Vielmehr würden mit einem ausgebauten Botendienst die Patienten und Kunden bedient, die nicht mehr in die Apotheke kommen. Der persönliche Kontakt in der Apotheke gehe dann verloren. »Dieser Botendienst kann die direkte Beratung nie ersetzen, er kann immer nur zweite Wahl sein. Alle Maßnahmen, die es Patienten und Kunden 'ersparen', diesen direkten Kontakt in der Apotheke zu erleben, bereiten den Boden für eine Arzneimittelversorgung außerhalb der Apotheke. Über den Botendienst können wir uns nicht profilieren. Unsere Stärken liegen in der pharmazeutischen Beratung und der sozialen Kompetenz«, machte Funke deutlich.

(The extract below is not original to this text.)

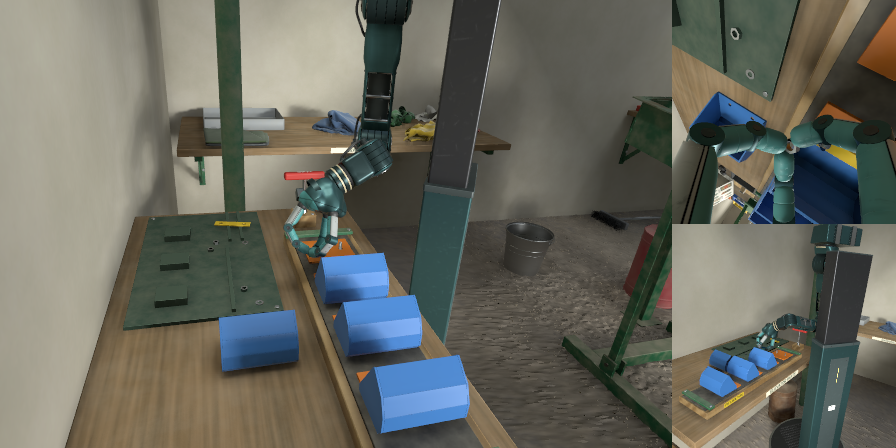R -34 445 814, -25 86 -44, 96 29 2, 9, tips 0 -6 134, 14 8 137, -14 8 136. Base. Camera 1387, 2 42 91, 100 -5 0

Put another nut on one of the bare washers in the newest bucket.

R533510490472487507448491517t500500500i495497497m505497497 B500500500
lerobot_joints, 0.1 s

Auch Ulrich Laut, Hauptgeschäftsführer und Rechtsanwalt der Kammer, teilt die Einschätzung, dass die Ausweitung des Botendienstes zu einer dritten Regelversorgungsform neben der Vor-Ort-Apotheke und dem Versandhandel werden könnte. »Irgendwo dazwischen würde sich dann der Botendienst wiederfinden. Die Frage lautet dann, ob er eher eine Versorgungsform ist, die im Versandhandel oder in der Vor-Ort-Apotheke angesiedelt ist. Dass er aus der Apotheke heraus erfolgt, ist allenfalls ein Indiz.«
Daraus ergäben sich, so Laut, allerlei rechtliche Fragestellungen, die bislang nicht geklärt seien. So etwa die Frage, ob der Botendienst dem Fernabsatzrecht unterliegt und ob vom Kunden nicht mehr gewünschte Präparate zurückgenommen werden müssen oder nicht. In jedem Fall seien sie nicht mehr weiter verwendbar. Um solche Fragen auf Bundesebene zu klären und rechtliche Gefahren vorher auszuloten, stehe die Rechtsabteilung der Kammer in ständigem Austausch mit Kollegen anderer Kammern.
Die derzeitigen immensen Lieferengpässe nannte Funke unerträglich. »Zwar tut es gut, dass jetzt auch die Medien in Funk, Fernsehen und Print das Problem aufgreifen und dadurch die Patienten mehr Verständnis für die Situation aufbringen. Das löst aber das Grundproblem nicht.«
Funke forderte die Politik zum Umdenken auf. Grundsätzlich seien mehrere Generika bei Rabattverträgen und eine Produktion lebensnotwendiger Arzneimittel in Europa nötig. »Globalisierung ist nicht alles, gerade nicht bei Arzneimitteln. Es gehört zur Daseinsfürsorge, dass der Staat Maßnahmen ergreift, damit Arzneimittel für seine Bürger zur Verfügung stehen. Das betrifft nicht nur die Präparate der Notfalldepots, bei denen es auch erhebliche Probleme bei der Bestückung gibt, sondern alle lebensnotwendigen Arzneimittel.«
Die gerade kursierenden Änderungsvorschläge aus dem Bundesgesundheitsministerium zum Faire-Kassenwahl-Gesetz sind da laut Funke gänzlich kontraproduktiv. So soll es erlaubt werden, nach 24 Stunden Wartezeit ein anderes wirkstoffgleiches Nicht-Rabattvertragsarzneimittel abgeben zu dürfen. »Dazu kann man nur sagen, dass die Verfasser solcher Vorschläge von der aktuellen Situation nicht auch nur ansatzweise eine Spur von Ahnung haben. Das würde die Situation nicht verbessern, sondern verschlechtern«, kritisierte Funke.